Figure 2: SPX 1m ATM IV (LHS) vs. Realized Volatility (LHS) vs.
SPX Cumulative Return (RHS)

Fig 2-1
Source: Bloomberg, Simplify Calculations
 
Current SPX 1m ATM IV is sitting more than 4 points below its 1m realized volatility, which has only happened 5 times before in the last 16 years when VIX is under 14 (see Figure 3).


Figure 3: Times Implied Volatility is 4 Points Lower
Than Realized Vol & VIX is Under 14

Fig 3
Bloomberg, Simplify Calculations

In this context, we are seeing the cheapest 1-month 95 moneyness put-based insurance costs since 2018, and close to the lowest levels of the last 15 years (see Figure 4).
 

Figure 4: Cost of 1-Month SPX Put Protection at 100% Notional (LHS)

vs. VIX (RHS)
 

Fig 4
Source: Bloomberg, Simplify Calculations

The improved overall equity market sentiment has also resulted in one of the flattest option volatility surfaces of the last five years.  As we can see in Figure 5, the out of the money (OTM) put implied volatility has come down around 4 basis points compared to two years ago, with OTM call IV staying around the same levels.
 

Figure 5: SPX 1-Month Option Volatility Surface: Today vs. 2 Years Ago

Fig 5
Source: Bloomberg, Simplify Calculations
 
 

GLOSSARY:

Basis Points (bps): A common unit of measure for interest rates and other percentages in finance.
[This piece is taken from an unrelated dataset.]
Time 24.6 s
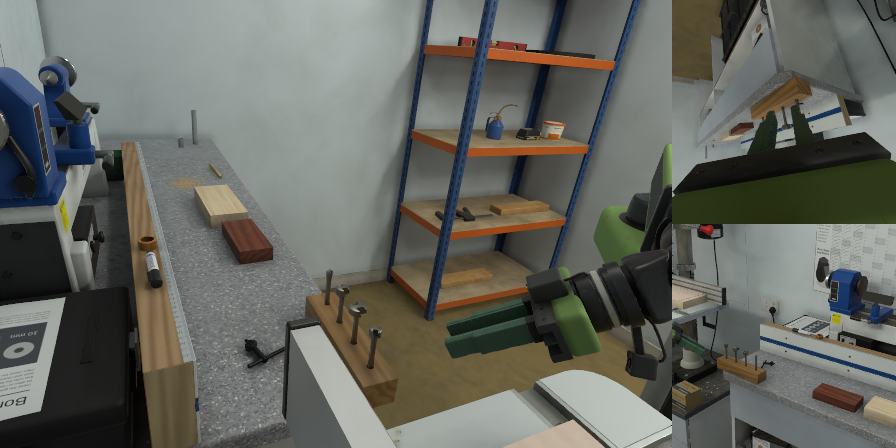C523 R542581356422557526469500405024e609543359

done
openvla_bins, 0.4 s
One basis point is equal to 1/100th of 1%, or 0.01%.

Moneyness: Describes the intrinsic value of an option's premium in the market. A contract is either “in the money”, “out of the money”, or “at the money”. A call option is said to be “in the money” when the future contract price is above the strike price. A call option is “out of the money” when the future contract price is below the strike price.
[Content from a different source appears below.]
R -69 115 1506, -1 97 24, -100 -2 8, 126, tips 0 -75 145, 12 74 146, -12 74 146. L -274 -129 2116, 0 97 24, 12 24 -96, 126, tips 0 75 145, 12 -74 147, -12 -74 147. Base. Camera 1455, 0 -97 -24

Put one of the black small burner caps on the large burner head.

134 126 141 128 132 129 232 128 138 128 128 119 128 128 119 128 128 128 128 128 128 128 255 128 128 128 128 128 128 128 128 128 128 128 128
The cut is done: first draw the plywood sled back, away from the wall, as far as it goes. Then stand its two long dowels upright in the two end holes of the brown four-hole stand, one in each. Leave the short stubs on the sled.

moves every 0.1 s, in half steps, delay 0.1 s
Option: An option is a contract that gives the buyer the right to either buy (in the case of a call option) or sell (in the case of a put option) an underlying asset at a pre-determined price ("strike") by a specific date ("expiry"). An "outright" is another name for a single option leg. A "spread" is when options are bought at one strike and an equal amount of options are sold at a different strike, all at the same expiry.

0DTE Option: An options contract set to expire at the end of the current trading day.

Out of the Money: An option has no intrinsic value, only extrinsic or time value.

VIX Index: A real-time market index representing the market's expectations for volatility over the coming 30 days.